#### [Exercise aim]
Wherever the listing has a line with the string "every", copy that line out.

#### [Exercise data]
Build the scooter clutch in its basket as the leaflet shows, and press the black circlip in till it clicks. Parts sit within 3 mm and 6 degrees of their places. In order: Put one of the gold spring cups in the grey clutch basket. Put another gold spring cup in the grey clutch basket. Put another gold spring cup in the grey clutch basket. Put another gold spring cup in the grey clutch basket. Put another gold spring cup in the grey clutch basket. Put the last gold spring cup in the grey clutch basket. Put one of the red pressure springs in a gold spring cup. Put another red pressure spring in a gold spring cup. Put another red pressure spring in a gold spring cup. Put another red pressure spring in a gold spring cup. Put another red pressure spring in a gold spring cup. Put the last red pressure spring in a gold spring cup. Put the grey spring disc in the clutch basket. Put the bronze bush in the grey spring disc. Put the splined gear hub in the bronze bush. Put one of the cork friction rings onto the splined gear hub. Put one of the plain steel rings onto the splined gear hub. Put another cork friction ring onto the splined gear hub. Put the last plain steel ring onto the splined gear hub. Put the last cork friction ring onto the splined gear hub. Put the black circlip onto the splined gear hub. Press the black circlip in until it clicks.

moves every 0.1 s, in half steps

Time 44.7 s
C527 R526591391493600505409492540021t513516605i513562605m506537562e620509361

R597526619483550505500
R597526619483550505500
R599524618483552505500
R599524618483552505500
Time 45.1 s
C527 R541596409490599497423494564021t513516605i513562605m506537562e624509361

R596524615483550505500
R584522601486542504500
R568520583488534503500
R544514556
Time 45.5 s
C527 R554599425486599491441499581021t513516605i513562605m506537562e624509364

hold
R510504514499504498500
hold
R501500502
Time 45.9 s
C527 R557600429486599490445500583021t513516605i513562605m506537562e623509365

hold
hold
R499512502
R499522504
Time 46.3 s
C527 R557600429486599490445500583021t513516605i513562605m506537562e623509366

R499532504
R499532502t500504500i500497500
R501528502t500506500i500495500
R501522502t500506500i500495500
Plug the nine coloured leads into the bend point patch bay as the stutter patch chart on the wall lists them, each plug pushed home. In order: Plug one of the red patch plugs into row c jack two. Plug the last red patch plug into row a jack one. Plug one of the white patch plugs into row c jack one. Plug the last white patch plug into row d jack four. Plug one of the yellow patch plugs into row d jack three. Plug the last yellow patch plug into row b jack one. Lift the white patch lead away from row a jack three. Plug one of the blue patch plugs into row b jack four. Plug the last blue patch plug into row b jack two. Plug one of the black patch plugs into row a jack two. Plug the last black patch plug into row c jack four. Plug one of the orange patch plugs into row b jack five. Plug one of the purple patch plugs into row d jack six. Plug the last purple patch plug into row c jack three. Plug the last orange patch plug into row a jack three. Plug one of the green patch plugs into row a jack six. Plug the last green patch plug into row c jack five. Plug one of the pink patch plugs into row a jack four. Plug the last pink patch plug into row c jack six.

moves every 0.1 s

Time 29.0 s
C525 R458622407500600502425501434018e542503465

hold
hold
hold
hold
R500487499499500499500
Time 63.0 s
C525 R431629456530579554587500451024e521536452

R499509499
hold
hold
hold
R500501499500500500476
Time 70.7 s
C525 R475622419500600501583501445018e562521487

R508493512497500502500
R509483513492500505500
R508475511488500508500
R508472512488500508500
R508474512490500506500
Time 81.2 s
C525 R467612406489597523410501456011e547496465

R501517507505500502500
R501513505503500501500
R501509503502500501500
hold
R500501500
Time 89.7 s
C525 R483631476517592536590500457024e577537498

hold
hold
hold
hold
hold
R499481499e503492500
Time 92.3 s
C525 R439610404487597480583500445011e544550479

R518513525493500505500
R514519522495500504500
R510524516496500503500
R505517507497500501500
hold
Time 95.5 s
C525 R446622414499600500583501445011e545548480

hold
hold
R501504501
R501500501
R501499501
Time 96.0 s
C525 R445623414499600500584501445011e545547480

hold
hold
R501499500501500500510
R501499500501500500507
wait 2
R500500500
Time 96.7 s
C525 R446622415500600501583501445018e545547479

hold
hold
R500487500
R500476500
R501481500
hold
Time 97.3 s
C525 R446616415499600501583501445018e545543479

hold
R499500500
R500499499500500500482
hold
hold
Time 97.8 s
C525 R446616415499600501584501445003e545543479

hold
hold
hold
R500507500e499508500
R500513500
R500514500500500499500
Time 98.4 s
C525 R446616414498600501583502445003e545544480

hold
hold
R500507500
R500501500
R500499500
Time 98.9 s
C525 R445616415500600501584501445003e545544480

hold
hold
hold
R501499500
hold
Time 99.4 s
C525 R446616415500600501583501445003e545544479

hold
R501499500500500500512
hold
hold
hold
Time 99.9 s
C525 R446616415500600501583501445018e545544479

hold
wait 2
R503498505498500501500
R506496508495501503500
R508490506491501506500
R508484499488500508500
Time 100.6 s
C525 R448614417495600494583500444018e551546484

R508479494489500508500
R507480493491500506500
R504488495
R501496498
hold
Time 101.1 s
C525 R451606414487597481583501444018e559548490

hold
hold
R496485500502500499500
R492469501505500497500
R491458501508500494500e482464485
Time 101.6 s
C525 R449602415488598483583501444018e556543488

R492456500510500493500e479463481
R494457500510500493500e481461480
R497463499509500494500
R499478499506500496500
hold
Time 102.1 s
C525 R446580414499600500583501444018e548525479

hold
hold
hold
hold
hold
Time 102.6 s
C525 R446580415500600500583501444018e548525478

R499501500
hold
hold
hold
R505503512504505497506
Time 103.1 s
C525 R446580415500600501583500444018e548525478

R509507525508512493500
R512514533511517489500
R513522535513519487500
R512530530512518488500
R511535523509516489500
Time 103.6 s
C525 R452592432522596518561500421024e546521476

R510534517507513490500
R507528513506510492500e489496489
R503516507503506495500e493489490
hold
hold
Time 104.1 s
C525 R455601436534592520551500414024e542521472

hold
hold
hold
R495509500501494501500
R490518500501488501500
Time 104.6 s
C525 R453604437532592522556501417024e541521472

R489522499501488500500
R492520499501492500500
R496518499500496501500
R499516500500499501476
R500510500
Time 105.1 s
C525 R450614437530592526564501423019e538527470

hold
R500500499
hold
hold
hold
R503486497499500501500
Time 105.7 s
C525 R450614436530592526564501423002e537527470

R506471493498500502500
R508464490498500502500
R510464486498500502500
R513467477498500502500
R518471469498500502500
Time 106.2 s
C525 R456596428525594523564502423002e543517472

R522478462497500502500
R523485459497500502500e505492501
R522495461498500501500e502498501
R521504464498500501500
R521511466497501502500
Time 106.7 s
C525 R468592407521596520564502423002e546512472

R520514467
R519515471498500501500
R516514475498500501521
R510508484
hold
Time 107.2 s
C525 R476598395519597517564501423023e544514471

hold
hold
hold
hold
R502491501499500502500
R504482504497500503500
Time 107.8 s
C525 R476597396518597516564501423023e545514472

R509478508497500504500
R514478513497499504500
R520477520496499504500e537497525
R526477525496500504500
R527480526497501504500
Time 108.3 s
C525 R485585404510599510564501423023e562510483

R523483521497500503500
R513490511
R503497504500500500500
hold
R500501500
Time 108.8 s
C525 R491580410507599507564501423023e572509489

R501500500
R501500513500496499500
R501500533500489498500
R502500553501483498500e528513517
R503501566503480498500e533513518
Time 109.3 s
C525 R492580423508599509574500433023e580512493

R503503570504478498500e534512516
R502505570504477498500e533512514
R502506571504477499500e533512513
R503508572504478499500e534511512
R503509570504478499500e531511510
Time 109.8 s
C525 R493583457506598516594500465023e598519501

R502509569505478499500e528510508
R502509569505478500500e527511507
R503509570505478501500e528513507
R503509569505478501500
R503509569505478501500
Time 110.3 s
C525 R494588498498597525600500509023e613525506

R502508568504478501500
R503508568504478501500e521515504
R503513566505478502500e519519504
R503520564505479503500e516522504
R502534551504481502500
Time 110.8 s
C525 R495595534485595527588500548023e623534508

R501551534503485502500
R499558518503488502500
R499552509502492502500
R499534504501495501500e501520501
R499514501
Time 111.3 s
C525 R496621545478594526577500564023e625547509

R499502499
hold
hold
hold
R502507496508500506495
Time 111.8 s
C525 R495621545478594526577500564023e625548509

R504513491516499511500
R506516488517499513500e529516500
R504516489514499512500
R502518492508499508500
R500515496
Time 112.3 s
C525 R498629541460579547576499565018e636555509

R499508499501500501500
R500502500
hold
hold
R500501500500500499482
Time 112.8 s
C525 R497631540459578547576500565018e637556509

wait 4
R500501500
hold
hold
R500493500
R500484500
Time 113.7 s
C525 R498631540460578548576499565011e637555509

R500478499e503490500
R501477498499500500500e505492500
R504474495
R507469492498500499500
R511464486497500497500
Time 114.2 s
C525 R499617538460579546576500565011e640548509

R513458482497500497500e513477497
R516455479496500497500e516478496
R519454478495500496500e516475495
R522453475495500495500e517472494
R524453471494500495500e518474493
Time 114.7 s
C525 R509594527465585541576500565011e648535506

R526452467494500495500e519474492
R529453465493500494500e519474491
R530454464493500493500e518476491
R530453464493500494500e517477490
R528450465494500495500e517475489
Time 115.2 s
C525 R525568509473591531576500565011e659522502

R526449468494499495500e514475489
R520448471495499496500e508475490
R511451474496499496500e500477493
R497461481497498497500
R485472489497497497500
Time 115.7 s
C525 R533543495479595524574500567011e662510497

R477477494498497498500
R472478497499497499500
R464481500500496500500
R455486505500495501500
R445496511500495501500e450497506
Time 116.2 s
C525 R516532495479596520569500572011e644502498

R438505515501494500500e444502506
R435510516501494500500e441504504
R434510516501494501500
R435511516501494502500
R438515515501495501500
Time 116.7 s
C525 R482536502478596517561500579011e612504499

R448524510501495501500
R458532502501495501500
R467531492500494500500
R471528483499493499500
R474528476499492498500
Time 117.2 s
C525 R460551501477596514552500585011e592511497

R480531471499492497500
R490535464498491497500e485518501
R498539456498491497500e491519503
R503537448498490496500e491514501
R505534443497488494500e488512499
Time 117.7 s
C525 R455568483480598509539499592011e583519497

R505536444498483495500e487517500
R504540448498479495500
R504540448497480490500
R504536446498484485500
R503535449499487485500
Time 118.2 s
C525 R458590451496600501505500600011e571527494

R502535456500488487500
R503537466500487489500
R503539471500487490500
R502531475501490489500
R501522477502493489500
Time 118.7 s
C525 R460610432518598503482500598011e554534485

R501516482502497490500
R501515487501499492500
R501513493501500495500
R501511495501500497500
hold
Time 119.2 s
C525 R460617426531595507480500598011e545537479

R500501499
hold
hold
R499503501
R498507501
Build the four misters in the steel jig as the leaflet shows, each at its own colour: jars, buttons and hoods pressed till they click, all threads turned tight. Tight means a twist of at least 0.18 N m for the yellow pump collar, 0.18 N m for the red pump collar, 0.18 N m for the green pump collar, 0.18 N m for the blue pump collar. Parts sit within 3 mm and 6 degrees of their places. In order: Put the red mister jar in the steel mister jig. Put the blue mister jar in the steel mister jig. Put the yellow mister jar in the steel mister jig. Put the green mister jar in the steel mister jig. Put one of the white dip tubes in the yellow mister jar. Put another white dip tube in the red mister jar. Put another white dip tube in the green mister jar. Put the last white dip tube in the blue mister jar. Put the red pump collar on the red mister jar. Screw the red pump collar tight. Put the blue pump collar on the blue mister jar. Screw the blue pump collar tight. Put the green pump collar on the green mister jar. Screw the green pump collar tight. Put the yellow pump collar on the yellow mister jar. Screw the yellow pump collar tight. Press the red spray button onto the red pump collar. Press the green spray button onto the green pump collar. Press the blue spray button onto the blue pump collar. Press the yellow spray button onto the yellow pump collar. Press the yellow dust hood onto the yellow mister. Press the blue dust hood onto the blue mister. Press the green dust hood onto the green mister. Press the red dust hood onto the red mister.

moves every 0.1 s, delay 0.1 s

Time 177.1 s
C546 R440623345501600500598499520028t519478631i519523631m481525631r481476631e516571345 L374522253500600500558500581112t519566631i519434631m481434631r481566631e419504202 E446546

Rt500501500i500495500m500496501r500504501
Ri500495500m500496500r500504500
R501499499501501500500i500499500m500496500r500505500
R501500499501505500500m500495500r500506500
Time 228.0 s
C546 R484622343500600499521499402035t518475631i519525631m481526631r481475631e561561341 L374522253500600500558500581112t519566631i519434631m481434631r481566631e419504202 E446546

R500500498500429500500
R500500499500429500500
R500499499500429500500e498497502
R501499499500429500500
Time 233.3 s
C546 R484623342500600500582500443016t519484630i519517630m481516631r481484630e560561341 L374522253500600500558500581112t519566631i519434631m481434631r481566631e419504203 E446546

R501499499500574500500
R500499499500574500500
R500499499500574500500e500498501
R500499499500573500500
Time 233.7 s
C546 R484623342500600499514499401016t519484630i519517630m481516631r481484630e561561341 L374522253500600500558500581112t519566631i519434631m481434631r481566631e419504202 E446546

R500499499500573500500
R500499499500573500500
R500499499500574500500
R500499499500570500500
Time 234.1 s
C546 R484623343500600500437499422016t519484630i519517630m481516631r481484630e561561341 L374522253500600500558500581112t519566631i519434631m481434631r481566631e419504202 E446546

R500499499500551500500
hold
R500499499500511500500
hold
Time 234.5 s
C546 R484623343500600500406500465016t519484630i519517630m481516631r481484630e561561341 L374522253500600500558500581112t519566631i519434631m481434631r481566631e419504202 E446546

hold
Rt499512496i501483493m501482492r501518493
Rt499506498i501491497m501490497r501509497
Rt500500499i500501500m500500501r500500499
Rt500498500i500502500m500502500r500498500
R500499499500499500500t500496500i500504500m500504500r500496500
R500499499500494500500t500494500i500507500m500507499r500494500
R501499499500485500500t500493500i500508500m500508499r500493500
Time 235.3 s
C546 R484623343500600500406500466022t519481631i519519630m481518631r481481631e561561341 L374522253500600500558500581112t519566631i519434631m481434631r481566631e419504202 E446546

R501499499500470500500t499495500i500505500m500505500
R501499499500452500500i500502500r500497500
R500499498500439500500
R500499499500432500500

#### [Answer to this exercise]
moves every 0.1 s, in half steps
moves every 0.1 s
moves every 0.1 s, delay 0.1 s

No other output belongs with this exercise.